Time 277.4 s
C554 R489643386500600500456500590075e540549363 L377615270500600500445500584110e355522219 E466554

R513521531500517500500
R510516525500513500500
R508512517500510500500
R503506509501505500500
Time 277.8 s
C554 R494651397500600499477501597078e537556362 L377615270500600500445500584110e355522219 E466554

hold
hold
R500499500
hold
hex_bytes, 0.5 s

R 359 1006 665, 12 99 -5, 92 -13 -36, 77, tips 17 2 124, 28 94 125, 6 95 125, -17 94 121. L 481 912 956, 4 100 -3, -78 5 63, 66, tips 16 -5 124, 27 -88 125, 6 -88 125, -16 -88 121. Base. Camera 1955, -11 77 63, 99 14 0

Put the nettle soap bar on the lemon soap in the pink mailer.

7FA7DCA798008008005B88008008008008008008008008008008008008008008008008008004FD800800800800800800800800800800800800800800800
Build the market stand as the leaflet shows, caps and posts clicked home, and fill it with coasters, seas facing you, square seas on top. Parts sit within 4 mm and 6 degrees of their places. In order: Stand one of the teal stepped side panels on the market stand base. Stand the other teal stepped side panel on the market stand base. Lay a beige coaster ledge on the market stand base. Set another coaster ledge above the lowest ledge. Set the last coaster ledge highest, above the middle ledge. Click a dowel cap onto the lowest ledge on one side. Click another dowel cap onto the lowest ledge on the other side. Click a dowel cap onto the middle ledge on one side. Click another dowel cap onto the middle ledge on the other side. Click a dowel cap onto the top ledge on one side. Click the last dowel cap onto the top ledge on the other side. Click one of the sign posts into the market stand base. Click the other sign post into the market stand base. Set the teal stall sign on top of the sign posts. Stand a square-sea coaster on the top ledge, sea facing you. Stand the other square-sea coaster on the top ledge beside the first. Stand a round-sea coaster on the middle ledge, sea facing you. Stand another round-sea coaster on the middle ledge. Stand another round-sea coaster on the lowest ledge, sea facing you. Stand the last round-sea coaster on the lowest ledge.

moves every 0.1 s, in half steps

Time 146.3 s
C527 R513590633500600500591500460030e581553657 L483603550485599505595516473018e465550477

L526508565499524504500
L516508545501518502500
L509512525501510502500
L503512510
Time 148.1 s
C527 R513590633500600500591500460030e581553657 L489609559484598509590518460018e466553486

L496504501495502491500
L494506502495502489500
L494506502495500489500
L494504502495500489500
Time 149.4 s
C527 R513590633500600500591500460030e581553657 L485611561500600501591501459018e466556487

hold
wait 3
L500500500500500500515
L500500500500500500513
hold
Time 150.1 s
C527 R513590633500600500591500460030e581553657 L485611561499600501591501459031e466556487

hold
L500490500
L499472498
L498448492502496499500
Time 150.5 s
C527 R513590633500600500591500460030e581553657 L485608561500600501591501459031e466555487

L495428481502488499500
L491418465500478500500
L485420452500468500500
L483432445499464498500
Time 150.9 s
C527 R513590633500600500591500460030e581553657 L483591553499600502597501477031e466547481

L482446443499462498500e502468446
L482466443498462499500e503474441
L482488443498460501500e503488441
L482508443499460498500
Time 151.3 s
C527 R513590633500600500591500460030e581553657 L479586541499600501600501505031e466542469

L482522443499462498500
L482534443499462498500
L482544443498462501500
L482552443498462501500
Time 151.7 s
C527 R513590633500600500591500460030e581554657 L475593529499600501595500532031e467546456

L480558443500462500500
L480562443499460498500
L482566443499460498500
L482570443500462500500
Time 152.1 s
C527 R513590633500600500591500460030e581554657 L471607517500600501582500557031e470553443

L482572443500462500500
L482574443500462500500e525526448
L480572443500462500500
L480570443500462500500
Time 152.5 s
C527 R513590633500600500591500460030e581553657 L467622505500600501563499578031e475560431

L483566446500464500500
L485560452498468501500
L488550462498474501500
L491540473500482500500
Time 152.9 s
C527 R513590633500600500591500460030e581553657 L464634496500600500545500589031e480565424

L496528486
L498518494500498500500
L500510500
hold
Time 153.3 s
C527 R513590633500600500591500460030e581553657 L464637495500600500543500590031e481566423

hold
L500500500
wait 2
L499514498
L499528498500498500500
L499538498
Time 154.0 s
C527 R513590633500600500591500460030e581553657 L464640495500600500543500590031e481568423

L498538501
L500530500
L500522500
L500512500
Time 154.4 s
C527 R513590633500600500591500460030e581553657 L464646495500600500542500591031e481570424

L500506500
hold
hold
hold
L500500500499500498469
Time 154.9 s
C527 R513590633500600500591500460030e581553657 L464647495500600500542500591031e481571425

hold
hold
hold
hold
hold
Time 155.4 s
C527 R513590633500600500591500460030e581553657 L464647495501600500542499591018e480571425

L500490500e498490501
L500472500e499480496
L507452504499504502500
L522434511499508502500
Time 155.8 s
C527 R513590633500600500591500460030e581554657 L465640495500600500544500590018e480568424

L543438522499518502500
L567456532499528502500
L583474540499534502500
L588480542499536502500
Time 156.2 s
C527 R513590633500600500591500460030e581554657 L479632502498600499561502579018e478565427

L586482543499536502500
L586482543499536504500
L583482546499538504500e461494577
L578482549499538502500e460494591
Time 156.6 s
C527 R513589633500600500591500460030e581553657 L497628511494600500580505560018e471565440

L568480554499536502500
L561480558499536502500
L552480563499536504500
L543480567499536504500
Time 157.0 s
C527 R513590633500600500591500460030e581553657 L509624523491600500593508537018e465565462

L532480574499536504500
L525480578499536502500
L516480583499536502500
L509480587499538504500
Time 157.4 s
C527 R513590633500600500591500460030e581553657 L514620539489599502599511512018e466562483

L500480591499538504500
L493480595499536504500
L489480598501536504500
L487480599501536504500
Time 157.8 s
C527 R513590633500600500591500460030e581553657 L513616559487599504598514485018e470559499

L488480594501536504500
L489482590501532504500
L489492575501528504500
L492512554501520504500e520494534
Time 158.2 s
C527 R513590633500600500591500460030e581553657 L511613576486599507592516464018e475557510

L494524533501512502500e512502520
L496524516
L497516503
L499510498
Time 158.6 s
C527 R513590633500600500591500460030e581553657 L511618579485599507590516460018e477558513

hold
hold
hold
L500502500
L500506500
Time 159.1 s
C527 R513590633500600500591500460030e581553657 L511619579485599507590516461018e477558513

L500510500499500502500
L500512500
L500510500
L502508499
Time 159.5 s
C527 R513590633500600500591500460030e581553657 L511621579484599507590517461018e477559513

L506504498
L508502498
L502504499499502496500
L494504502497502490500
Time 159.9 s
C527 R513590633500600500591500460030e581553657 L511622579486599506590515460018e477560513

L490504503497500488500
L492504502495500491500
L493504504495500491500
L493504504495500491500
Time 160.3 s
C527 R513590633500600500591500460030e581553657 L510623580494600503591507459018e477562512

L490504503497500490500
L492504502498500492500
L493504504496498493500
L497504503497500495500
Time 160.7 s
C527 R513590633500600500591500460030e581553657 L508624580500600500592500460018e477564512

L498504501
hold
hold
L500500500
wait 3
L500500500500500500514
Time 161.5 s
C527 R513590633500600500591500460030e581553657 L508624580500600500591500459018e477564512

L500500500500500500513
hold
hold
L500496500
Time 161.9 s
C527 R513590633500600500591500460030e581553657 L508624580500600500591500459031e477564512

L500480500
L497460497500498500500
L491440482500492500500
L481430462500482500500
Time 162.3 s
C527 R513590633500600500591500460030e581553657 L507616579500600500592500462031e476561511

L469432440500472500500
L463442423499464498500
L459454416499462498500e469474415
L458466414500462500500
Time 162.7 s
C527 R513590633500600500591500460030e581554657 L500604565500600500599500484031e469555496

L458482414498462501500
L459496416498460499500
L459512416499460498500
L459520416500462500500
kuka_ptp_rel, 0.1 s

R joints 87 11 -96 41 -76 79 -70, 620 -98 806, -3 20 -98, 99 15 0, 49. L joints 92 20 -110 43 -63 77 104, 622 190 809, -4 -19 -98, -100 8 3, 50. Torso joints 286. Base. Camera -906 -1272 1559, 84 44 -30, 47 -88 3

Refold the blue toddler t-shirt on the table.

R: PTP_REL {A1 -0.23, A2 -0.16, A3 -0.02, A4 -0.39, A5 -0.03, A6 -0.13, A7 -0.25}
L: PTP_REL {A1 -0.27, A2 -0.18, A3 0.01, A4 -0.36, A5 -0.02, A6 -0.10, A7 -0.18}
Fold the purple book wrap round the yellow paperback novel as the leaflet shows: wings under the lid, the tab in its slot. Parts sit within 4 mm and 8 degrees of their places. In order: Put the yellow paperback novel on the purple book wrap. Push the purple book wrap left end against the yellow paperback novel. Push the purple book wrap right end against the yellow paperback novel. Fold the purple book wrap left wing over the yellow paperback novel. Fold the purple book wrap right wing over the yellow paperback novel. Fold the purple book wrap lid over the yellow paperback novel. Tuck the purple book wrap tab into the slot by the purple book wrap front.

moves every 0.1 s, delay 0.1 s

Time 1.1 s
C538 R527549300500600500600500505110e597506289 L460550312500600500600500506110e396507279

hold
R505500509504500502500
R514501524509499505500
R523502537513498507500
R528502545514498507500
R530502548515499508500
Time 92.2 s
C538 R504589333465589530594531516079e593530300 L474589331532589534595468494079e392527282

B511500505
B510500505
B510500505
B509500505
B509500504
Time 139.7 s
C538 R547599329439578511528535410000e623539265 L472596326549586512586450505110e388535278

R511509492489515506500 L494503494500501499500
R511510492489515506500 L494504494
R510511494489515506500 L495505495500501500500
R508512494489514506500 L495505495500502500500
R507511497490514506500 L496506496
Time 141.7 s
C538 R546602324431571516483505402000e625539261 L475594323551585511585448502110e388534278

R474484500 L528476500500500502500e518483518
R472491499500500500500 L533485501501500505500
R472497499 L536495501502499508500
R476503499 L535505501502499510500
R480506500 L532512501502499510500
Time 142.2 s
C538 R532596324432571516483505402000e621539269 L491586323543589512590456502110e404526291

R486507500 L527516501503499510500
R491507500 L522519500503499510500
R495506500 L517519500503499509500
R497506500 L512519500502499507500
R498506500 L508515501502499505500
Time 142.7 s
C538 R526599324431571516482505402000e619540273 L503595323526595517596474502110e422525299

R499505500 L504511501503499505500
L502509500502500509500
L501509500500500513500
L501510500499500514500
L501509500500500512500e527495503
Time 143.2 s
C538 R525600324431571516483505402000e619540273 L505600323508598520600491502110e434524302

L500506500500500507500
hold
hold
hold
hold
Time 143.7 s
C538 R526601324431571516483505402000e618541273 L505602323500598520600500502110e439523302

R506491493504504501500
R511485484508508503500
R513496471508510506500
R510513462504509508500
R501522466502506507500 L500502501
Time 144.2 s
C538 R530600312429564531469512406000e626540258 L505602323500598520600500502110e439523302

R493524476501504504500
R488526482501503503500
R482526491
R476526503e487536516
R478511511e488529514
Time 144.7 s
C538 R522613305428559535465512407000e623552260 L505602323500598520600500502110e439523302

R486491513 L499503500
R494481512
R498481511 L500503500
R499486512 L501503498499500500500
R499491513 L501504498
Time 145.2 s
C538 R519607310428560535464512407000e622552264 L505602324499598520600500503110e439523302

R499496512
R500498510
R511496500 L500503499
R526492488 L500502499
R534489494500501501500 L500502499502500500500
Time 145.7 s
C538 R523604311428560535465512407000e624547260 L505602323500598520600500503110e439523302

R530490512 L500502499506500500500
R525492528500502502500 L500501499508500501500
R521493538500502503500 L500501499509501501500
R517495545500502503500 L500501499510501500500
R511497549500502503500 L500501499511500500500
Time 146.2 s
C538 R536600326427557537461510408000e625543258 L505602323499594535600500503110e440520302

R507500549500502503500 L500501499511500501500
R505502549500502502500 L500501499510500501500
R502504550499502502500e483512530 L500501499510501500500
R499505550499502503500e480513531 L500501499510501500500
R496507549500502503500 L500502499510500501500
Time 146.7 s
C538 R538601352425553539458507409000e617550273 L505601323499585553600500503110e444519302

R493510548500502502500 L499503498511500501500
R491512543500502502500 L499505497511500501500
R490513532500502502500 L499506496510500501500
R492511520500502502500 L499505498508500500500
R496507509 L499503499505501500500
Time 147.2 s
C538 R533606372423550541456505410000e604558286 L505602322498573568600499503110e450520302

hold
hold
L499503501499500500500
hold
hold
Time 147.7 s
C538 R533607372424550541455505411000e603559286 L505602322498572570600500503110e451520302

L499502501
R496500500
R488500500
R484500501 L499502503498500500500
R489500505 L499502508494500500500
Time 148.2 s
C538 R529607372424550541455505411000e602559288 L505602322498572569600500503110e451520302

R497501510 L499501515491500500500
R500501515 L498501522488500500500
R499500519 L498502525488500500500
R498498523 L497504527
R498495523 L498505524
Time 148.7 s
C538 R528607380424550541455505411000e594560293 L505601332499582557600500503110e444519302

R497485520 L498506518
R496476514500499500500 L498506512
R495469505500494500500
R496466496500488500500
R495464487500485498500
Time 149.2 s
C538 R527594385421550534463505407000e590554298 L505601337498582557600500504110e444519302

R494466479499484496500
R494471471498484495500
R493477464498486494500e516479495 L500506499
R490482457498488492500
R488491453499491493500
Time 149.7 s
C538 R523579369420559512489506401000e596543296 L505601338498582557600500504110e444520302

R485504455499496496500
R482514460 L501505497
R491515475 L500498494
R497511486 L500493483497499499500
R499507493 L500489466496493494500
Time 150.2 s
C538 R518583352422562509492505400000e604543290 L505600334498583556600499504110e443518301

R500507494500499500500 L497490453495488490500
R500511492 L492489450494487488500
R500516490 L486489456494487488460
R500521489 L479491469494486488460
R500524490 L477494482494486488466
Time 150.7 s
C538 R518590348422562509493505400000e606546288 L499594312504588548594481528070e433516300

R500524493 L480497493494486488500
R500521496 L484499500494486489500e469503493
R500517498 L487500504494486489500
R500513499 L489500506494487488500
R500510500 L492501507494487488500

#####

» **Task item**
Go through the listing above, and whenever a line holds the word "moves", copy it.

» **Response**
moves every 0.1 s, in half steps
moves every 0.1 s, delay 0.1 s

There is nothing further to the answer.